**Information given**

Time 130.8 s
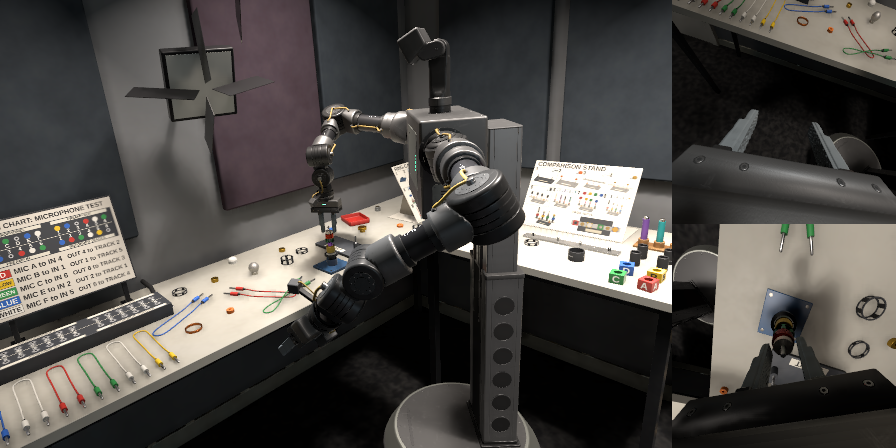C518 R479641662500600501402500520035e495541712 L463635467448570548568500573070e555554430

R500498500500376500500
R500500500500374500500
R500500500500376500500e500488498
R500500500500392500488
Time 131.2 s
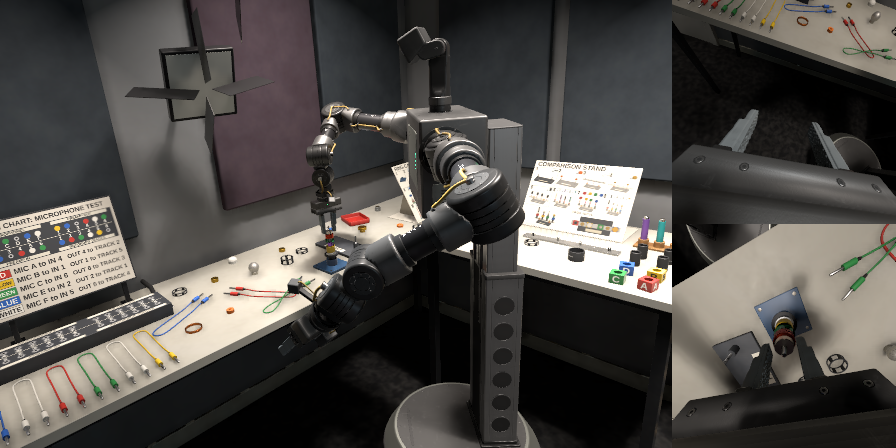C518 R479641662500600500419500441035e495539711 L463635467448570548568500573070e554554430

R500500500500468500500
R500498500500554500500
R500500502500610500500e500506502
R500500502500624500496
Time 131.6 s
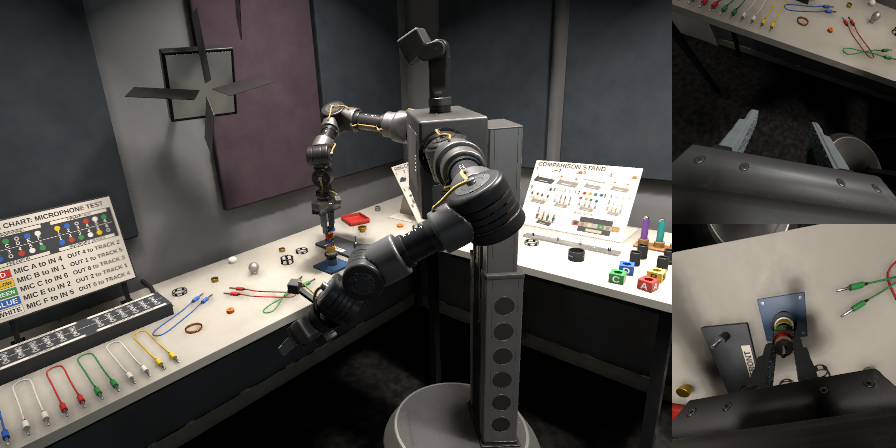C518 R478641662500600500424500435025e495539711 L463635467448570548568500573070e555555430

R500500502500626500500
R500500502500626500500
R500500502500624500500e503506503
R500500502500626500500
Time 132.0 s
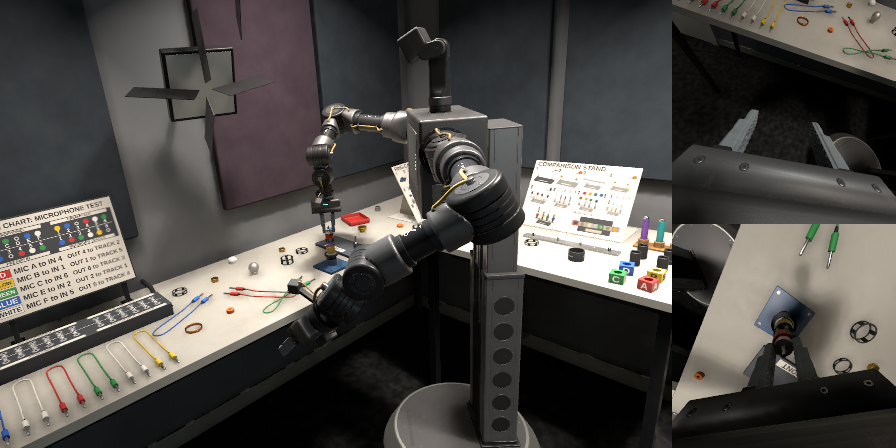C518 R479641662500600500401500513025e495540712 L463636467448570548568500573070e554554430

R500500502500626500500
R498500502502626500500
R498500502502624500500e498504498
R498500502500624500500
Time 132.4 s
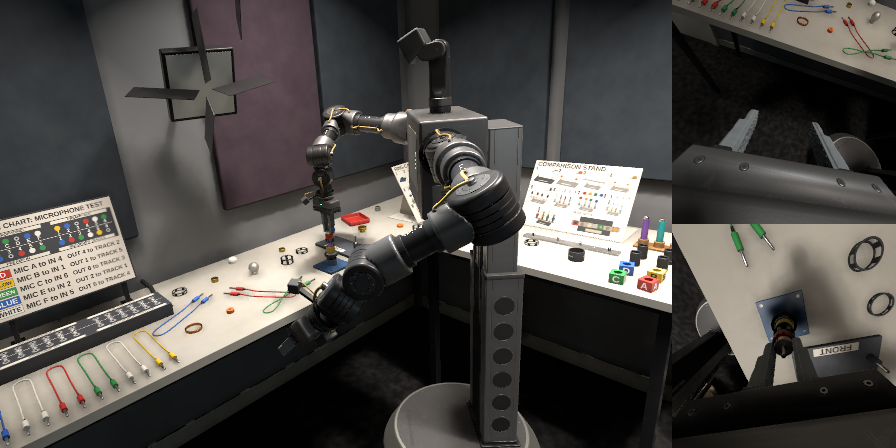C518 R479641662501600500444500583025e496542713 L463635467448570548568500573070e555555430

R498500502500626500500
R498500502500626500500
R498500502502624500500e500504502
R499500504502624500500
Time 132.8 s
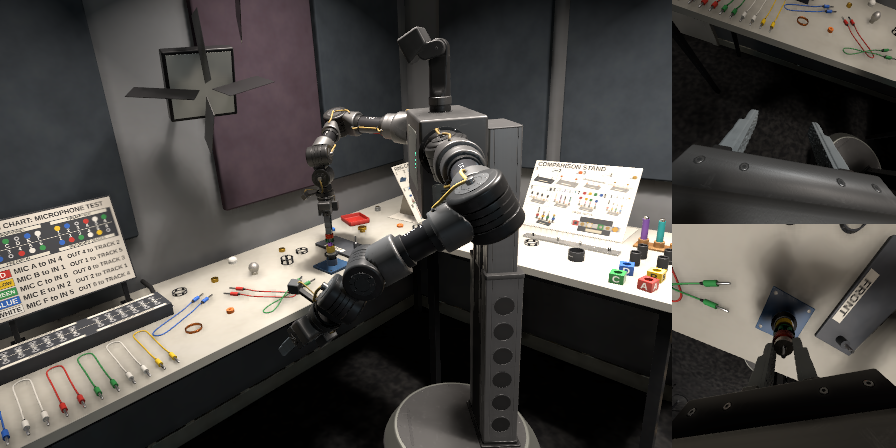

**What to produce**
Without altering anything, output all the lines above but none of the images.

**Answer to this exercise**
Time 130.8 s
C518 R479641662500600501402500520035e495541712 L463635467448570548568500573070e555554430

R500498500500376500500
R500500500500374500500
R500500500500376500500e500488498
R500500500500392500488
Time 131.2 s
C518 R479641662500600500419500441035e495539711 L463635467448570548568500573070e554554430

R500500500500468500500
R500498500500554500500
R500500502500610500500e500506502
R500500502500624500496
Time 131.6 s
C518 R478641662500600500424500435025e495539711 L463635467448570548568500573070e555555430

R500500502500626500500
R500500502500626500500
R500500502500624500500e503506503
R500500502500626500500
Time 132.0 s
C518 R479641662500600500401500513025e495540712 L463636467448570548568500573070e554554430

R500500502500626500500
R498500502502626500500
R498500502502624500500e498504498
R498500502500624500500
Time 132.4 s
C518 R479641662501600500444500583025e496542713 L463635467448570548568500573070e555555430

R498500502500626500500
R498500502500626500500
R498500502502624500500e500504502
R499500504502624500500
Time 132.8 s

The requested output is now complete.